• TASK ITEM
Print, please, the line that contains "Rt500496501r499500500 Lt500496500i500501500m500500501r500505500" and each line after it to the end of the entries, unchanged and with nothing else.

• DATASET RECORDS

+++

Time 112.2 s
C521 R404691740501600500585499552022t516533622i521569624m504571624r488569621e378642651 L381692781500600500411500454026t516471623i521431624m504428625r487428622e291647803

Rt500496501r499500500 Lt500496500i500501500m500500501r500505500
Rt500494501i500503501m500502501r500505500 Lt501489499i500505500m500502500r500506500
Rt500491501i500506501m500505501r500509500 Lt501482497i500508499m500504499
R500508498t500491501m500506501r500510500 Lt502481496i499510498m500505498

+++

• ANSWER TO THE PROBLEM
Rt500496501r499500500 Lt500496500i500501500m500500501r500505500
Rt500494501i500503501m500502501r500505500 Lt501489499i500505500m500502500r500506500
Rt500491501i500506501m500505501r500509500 Lt501482497i500508499m500504499
R500508498t500491501m500506501r500510500 Lt502481496i499510498m500505498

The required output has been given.